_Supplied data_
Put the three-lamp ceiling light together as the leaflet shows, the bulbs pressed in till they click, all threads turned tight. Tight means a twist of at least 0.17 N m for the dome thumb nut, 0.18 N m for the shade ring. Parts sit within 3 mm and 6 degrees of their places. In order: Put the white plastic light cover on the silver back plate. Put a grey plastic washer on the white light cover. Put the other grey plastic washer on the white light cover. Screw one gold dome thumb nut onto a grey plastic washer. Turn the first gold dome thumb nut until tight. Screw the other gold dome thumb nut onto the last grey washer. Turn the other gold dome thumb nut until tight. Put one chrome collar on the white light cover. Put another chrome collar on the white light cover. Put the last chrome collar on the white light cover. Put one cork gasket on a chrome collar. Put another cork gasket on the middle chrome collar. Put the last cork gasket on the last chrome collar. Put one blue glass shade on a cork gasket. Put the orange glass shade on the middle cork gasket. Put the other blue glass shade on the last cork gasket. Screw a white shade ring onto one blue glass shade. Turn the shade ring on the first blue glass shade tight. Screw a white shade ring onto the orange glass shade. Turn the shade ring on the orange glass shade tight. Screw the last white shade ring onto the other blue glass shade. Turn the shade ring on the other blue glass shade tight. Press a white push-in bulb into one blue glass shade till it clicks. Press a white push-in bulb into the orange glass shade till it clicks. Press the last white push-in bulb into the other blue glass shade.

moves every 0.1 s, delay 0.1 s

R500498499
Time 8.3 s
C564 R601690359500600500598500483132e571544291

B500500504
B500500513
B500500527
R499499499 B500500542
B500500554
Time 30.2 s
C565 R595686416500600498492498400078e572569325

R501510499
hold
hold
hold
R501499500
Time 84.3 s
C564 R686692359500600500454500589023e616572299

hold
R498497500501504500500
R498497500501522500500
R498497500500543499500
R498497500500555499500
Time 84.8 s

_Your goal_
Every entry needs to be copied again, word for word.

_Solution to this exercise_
Put the three-lamp ceiling light together as the leaflet shows, the bulbs pressed in till they click, all threads turned tight. Tight means a twist of at least 0.17 N m for the dome thumb nut, 0.18 N m for the shade ring. Parts sit within 3 mm and 6 degrees of their places. In order: Put the white plastic light cover on the silver back plate. Put a grey plastic washer on the white light cover. Put the other grey plastic washer on the white light cover. Screw one gold dome thumb nut onto a grey plastic washer. Turn the first gold dome thumb nut until tight. Screw the other gold dome thumb nut onto the last grey washer. Turn the other gold dome thumb nut until tight. Put one chrome collar on the white light cover. Put another chrome collar on the white light cover. Put the last chrome collar on the white light cover. Put one cork gasket on a chrome collar. Put another cork gasket on the middle chrome collar. Put the last cork gasket on the last chrome collar. Put one blue glass shade on a cork gasket. Put the orange glass shade on the middle cork gasket. Put the other blue glass shade on the last cork gasket. Screw a white shade ring onto one blue glass shade. Turn the shade ring on the first blue glass shade tight. Screw a white shade ring onto the orange glass shade. Turn the shade ring on the orange glass shade tight. Screw the last white shade ring onto the other blue glass shade. Turn the shade ring on the other blue glass shade tight. Press a white push-in bulb into one blue glass shade till it clicks. Press a white push-in bulb into the orange glass shade till it clicks. Press the last white push-in bulb into the other blue glass shade.

moves every 0.1 s, delay 0.1 s

R500498499
Time 8.3 s
C564 R601690359500600500598500483132e571544291

B500500504
B500500513
B500500527
R499499499 B500500542
B500500554
Time 30.2 s
C565 R595686416500600498492498400078e572569325

R501510499
hold
hold
hold
R501499500
Time 84.3 s
C564 R686692359500600500454500589023e616572299

hold
R498497500501504500500
R498497500501522500500
R498497500500543499500
R498497500500555499500
Time 84.8 s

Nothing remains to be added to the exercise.